Re: [Discussion] Allowing configure if function consumer should skip to latest

Posted by Neng Lu <nl...@apache.org>.
Hi Penghui,

Thanks for your question.

One case is failure recovery for a windowing function.

A windowing function will ack message until its window is emitted. If the window function fails due to issues such as OOM and restarts, it has a massive backlog to catch up. And the function will never be able to recover itself since the backlog keeps growing and it keeps OOM.

Our user prefers an automatic way for recovery, given they are okay with skipping some backlog data. (This is acceptable in IoT cases). Also, Users may deploy hundreds of functions in their environment. Manually resetting the cursor is not scalable and is a heavy burden for the on-call person in such cases. 

Hope the above use case can help provide some more context regarding the change.

On 2023/03/03 03:51:35 PengHui Li wrote:
> Hi Neng,
> 
> Thanks for raising up the discussion
> 
> > In certain failure cases, the function needs to skip all the content
> between the last successfully acked message and the latest message in the
> topic in order to skip the huge backlog and quick recovery.
> 
> Do you have some real cases that can help us to understand it
> is necessary to introduce a new flag?
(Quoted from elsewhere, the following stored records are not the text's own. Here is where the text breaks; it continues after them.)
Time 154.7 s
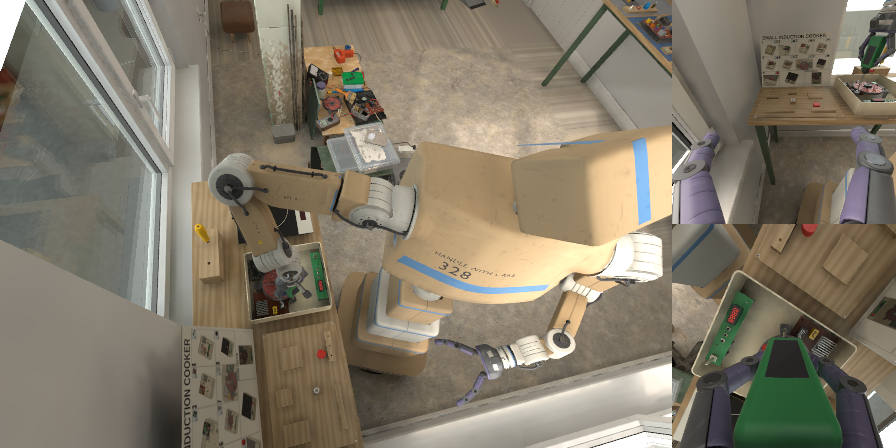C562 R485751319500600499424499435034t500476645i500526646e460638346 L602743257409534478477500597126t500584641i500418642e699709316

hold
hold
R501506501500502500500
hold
Another possibility is users
> can use pulsar admin to reset the cursor to the latest position,
> Why will it not work for users? 
> 
> Regards,
> Penghui
> 
> > On Mar 1, 2023, at 10:16, Neng Lu <nl...@apache.org> wrote:
> > 
> > In certain failure cases, the function needs to skip all the content
> > between the last successfully acked message and the latest message in the
> > topic in order to skip the huge backlog and quick recovery.
> 
> 

Re: [Discussion] Allowing configure if function consumer should skip to latest

Posted by PengHui Li <co...@gmail.com>.
Hi Neng,

Thanks for raising up the discussion

> In certain failure cases, the function needs to skip all the content
between the last successfully acked message and the latest message in the
topic in order to skip the huge backlog and quick recovery.
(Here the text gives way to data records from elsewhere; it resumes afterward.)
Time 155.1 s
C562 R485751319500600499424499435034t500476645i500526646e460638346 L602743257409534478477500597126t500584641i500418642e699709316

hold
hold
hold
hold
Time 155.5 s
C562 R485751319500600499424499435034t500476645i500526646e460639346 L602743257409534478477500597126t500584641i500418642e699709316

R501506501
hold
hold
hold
Do you have some real cases that can help us to understand it
is necessary to introduce a new flag? Another possibility is users
can use pulsar admin to reset the cursor to the latest position,
Why will it not work for users? 

Regards,
Penghui

> On Mar 1, 2023, at 10:16, Neng Lu <nl...@apache.org> wrote:
> 
> In certain failure cases, the function needs to skip all the content
> between the last successfully acked message and the latest message in the
> topic in order to skip the huge backlog and quick recovery.